Large barking band, boasting often over 100 sea lions, bellowing out a symphony heard through town
A colony of sea lions has taken over Ucluelet’s 52 Steps Dock. (Andrew Bailey photo)

An onslaught of sea lions has taken over a public dock and several private ones in Ucluelet.

A particularly large barking band, boasting often over 100 sea lions, has been bellowing out a symphony from 52 Steps Dock with loud enough to cascade through town and, while the raucous concert has attracted excited onlookers, it also struck fear in some residents over their heavy impact on the docks over the past several weeks.

Ucluelet’s Harbour Master Kevin Cortes told the Westerly News that he is not currently concerned about damage being done to 52 Steps, but he is monitoring the situation closely.

“I’ve been down there a few times this week and they scattered and the dock comes back up to the level it was at before,” he said. “The dock itself is fine…Because it’s wood, it will stretch a little bit. I went on the dock yesterday and, once they scattered away from me, the dock seemed and looked fine.”

Cortes has been managing the district’s public harbour since 2013 and said he has never seen this many sea lions on public infrastructure, adding several private docks have also been onslaught by sea lions.

He said he was attending a Harbour Association AGM in Prince Rupert with members of DFO when he first started receiving photos from residents of the sea lion takeover.

He said he spoke with DFO personnel who offered tips and research links to look into about moving the sea lions on safely and has some ideas to put into action if the situation gets worse.

He added he spoke to an American company about potentially bringing in an electrified walkway, but suggested that strategy would come with a hefty price tag.

“I’ll present a few things for the district and see if they want to proceed with them,” he said.

He suggested scarecrows and inflatable deterrents would likely not serve as effective long term solutions.

“They’ll work for a short time, but sea lions are smart, they’ll figure it out. With scarecrows, same thing, eventually they’ll figure it out. I have a few ideas but I have to get authorization to use them,” he said.

He said spigots that squirt water, commonly used to protect gardens, could be a possibility as well as potentially installing cutout deterrents.

“At this point I’m just holding course,” he said. “I’m monitoring it as it goes to figure out if I need to do anything more aggressively.

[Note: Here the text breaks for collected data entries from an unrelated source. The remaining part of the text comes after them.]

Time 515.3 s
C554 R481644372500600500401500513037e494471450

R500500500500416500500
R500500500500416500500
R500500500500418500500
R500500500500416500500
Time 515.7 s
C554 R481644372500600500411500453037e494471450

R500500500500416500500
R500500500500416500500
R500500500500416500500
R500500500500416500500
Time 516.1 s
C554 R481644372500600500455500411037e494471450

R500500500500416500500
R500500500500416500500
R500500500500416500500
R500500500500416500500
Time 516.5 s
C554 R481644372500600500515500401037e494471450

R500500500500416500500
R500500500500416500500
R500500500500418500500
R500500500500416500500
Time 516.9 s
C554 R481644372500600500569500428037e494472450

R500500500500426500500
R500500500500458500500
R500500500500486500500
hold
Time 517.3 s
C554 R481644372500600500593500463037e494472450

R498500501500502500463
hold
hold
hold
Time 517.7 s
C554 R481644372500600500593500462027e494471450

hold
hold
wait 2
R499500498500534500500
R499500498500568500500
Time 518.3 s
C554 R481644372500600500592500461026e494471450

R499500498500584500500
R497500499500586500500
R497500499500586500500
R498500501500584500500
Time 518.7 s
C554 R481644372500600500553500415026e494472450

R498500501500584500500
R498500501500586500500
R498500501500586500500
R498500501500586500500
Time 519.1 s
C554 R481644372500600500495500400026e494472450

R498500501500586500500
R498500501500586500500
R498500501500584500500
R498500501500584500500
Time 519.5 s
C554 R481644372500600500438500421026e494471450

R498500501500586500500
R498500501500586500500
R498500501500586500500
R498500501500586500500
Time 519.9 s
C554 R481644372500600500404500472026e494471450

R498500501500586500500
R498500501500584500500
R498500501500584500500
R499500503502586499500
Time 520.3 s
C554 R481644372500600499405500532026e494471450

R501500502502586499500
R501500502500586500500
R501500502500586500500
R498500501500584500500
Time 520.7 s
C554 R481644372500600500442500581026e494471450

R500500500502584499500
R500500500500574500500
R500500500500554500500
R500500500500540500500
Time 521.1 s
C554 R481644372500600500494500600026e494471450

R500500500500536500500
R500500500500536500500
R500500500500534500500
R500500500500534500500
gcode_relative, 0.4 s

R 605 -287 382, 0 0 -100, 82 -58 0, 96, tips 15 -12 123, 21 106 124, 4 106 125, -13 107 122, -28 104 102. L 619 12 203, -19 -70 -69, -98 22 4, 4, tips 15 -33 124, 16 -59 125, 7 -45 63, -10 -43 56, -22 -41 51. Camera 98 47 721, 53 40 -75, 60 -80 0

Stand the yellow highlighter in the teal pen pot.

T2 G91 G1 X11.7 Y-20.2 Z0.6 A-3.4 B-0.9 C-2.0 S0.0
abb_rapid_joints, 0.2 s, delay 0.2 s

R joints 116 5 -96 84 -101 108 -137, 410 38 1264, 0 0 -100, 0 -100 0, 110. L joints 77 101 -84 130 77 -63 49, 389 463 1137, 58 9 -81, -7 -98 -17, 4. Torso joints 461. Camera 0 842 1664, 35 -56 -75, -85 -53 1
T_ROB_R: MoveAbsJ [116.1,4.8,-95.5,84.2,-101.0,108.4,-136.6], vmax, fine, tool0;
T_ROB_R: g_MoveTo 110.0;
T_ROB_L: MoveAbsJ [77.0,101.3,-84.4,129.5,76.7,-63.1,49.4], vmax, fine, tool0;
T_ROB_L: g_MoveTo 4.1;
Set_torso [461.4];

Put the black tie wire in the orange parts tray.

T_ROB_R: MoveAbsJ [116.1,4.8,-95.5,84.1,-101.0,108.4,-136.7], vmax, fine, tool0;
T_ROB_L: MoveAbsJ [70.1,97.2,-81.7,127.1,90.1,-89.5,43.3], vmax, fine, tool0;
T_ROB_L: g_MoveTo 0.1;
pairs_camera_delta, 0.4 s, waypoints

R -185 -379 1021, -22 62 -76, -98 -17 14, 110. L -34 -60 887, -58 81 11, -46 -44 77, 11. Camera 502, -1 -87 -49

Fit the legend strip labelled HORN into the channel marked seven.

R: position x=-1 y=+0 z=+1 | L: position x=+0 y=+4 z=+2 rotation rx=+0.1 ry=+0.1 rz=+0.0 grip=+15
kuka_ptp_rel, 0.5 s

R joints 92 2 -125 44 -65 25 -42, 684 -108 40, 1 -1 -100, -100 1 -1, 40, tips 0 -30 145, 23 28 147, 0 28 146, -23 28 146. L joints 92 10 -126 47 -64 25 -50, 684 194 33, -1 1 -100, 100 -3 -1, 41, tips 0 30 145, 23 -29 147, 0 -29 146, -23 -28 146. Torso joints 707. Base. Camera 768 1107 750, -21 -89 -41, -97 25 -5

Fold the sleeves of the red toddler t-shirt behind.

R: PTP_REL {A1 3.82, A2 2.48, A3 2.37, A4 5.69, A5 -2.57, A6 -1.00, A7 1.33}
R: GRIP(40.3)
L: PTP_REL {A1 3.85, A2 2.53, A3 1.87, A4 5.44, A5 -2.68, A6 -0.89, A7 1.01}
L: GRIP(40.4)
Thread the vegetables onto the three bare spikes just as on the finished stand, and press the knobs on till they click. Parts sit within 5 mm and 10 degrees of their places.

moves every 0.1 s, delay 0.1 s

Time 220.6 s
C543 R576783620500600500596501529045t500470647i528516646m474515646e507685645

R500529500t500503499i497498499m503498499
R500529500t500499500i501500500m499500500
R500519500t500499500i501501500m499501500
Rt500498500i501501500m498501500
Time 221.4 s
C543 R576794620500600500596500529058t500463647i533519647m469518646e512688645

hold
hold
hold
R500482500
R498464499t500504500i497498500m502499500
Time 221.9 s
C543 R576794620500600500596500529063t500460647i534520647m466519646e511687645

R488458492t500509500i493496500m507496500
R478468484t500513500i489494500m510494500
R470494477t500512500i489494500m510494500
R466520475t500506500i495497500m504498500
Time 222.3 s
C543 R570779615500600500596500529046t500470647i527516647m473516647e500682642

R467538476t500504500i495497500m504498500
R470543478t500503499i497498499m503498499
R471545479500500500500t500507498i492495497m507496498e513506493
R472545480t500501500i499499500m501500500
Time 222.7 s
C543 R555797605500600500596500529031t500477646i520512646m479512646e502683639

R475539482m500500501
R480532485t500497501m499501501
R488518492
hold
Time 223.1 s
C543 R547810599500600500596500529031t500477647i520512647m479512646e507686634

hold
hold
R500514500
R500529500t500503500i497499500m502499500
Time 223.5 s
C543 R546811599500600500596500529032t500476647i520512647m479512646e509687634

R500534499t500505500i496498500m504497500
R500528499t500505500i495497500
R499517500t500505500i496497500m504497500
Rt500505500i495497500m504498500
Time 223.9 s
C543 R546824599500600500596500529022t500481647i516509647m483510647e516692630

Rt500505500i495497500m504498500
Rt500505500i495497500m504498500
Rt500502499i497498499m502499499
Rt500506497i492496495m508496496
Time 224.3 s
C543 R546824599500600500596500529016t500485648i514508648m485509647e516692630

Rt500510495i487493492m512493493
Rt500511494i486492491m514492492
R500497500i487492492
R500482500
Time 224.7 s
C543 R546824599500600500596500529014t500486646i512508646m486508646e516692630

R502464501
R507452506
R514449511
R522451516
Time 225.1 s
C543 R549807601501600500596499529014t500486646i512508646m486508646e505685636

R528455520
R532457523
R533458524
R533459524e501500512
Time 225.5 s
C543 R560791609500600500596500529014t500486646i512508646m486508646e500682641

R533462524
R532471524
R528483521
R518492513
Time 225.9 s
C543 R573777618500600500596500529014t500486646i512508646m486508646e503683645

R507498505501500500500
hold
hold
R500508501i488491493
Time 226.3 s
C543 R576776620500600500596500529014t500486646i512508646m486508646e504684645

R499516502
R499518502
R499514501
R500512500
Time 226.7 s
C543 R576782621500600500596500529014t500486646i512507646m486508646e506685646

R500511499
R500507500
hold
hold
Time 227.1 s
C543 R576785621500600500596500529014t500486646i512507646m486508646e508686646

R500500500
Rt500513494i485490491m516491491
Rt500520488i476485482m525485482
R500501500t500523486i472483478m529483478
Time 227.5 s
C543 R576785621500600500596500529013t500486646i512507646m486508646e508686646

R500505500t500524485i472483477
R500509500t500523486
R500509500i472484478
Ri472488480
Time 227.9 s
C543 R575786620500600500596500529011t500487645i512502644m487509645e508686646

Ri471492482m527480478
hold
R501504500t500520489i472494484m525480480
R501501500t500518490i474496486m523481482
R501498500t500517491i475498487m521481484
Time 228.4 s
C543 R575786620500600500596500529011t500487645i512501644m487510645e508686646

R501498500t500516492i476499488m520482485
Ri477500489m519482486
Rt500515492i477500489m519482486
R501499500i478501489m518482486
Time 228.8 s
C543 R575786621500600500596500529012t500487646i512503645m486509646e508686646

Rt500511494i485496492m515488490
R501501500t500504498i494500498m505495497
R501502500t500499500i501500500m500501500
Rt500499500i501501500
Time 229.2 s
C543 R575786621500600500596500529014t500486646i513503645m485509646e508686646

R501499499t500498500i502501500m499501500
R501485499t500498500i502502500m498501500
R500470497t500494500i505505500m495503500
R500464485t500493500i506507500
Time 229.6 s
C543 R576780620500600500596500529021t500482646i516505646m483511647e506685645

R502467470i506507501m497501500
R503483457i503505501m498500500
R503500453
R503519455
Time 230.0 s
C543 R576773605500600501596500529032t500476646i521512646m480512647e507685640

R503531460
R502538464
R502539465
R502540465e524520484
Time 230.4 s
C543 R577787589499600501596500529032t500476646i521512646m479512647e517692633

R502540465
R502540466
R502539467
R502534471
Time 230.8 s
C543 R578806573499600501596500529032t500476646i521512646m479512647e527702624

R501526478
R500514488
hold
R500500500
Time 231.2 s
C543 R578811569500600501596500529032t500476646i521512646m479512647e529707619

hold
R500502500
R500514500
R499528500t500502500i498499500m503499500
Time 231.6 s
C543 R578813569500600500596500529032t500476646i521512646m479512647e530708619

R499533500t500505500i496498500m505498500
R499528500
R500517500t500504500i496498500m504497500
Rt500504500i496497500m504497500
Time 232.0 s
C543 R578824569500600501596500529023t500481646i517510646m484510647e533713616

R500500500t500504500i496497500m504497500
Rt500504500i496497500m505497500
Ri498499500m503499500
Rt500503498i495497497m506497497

Presently I don’t assess that there’s any damage being done to the dock so I’m not as concerned…I’m hoping that they move along.”

He added residents are advised not to get too close to the animals and view them from a safe distance.

The Westerly sent photos of the sea lions to the Department of Fisheries and Oceans Canada and DFO spokesperson Lara Sloan identified the animals as California Sea Lions, which breed at rookeries in southern California and New Mexico.

“A portion of the male population has been making their way North, some up to BC waters —typically around Vancouver Island-Salish Sea and the west coast of Vancouver Island arriving early fall and leaving at some point in the spring after the herring spawn,” Sloan wrote in an email to the Westerly.

Sloan added that Marine Mammal Regulations must be complied with when attempting to view, or disperse, sea lions.

“Throughout Canada, it is forbidden to injure or disturb a marine mammal (except under specific circumstances for which an authorization from DFO has been received),” she wrote.

She added that feeding, touching or swimming with the animals is prohibited as is moving, luring or coaxing sea lions to swim in a specific direction or separating one from its group.

“Potential physical adjustments to docks and marinas may be utilized as passive deterrents to limit pinniped interactions with humans on docks if they comply with the Marine Mammal Regulations,” she wrote.

Anyone who sees a marine mammal being harassed is encouraged to report their sighting to DFO at 1-800-465-4336.

She added that anyone found breaking Marine Mammal Regulations can face a fine of up to $500,000 or up to two years imprisonment.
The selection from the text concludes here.